Box jumps: reduce height to 20/16" or step-ups. Wall balls: 14/10lb ball to 9ft target. G2OH: 75/55lb or power clean and press. Burpees: step-over option. Pull-ups: banded, jumping, or ring rows. Handstand walk: bear crawl, inchworm, or wall walks. Volume reduction option: 150/100/75/50/25 rep scheme. Time cap at 40 minutes.

Scaling Explanation

Scale if unable to perform 15+ unbroken wall balls, 5+ strict pull-ups, or hold handstand for 10 seconds. Prioritize maintaining intensity - athletes should be working consistently with brief rest periods, not grinding through long sets. Partners should finish within 5-7 minutes of each other. Scale to allow completion in 25-35 minutes while keeping work:rest ratio around 2:1. Form deterioration on Olympic lifts or gymnastics movements indicates need for scaling.

Intended Stimulus

Long-duration glycolytic/oxidative workout (25-35 minutes) with skill elements as bookends.
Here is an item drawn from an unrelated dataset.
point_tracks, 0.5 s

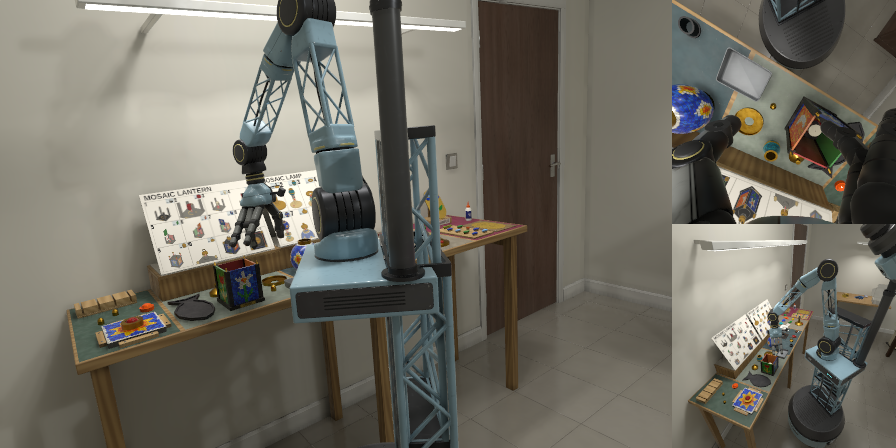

Primary challenge is maintaining work rate across high-volume gymnastics and barbell cycling while managing fatigue. Partner format allows strategic work-rest intervals but total volume remains significant.

Coach Insight

Break up work strategically between partners - consider alternating sets of 10-15 reps to maintain intensity. Box jumps: step down to save legs. Wall balls: establish consistent rhythm early. Ground-to-overhead: touch-and-go when fresh, singles when fatigued. Bar-facing burpees: minimize ground time. Pull-ups: break before failure (sets of 5-7). For handstand walks: fresh athlete goes first, short sets (10ft) with quick transitions. Key is maintaining steady work rate rather than sprinting.

Benchmark Notes

This is a high-volume partner workout with similarities to both Karen (150 wall balls) and a heavy Grace-style barbell workout. Breaking down components: 1. Box Jump Overs (200 total, 100 each) - 1.5-2 sec/rep fresh = ~200 sec base - Fatigue multiplier 1.3x for later reps - Total ~260 sec 2. Wall Balls (150 total, 75 each) - Using Karen as anchor (420-480s for 150 solo) - Partner format reduces fatigue - ~180 sec with transitions 3. Ground-to-Overhead (100 total, 50 each) - Similar to Grace but lighter load - 2-3 sec/rep with fatigue = ~150 sec 4. Bar-Over Burpees (75 total, 37-38 each) - 4-5 sec/rep = ~180 sec 5. Pull-Ups (50 total, 25 each) - Late in workout, high fatigue - Sets of 5-8 with breaks - ~120 sec 6. Handstand Walks (25ft each) - 20-30 sec per athlete - ~60 sec total Transitions between movements: ~120 sec Total for elite (L10): 16-17 min L5 (median): 24-25 min L1: 38-42 min Female times adjusted 10-15% slower due to loading differences and gymnastics components. Final targets: Male - L10: 16:00 | L5: 24:00 | L1: 40:00 Female - L10: 19:00 | L5: 27:00 | L1: 45:00

Modality Profile

Gymnastics (3/6): Box Jump-Over, Bar Over Burpee, Pull-Up, Handstand Walk. Weightlifting (3/6): Wall Ball, Ground-to-Overhead. No monostructural movements. Equal split between G and W movements.

Training Profile

AttributeScoreExplanation
Endurance8/10High total volume of movements combined with partner work creates sustained cardiovascular demand. Even with work sharing, the continuous nature taxes aerobic capacity significantly.
Stamina9/10Extremely high rep scheme across multiple movement patterns challenges muscular endurance. Box jumps, wall balls, and ground-to-overheads create cumulative fatigue.
Strength4/10Moderate loads in wall balls and ground-to-overheads require strength, but volume indicates endurance focus over maximal strength.
Flexibility6/10Handstand walks require significant shoulder mobility. Wall balls and ground-to-overheads demand good overhead position and hip mobility.
Power7/10Box jump overs and wall balls are explosive movements. Ground-to-overhead can be power-focused depending on movement choice.
Speed6/10Quick transitions and efficient movement cycling are crucial. Partner work allows higher intensity during working sets.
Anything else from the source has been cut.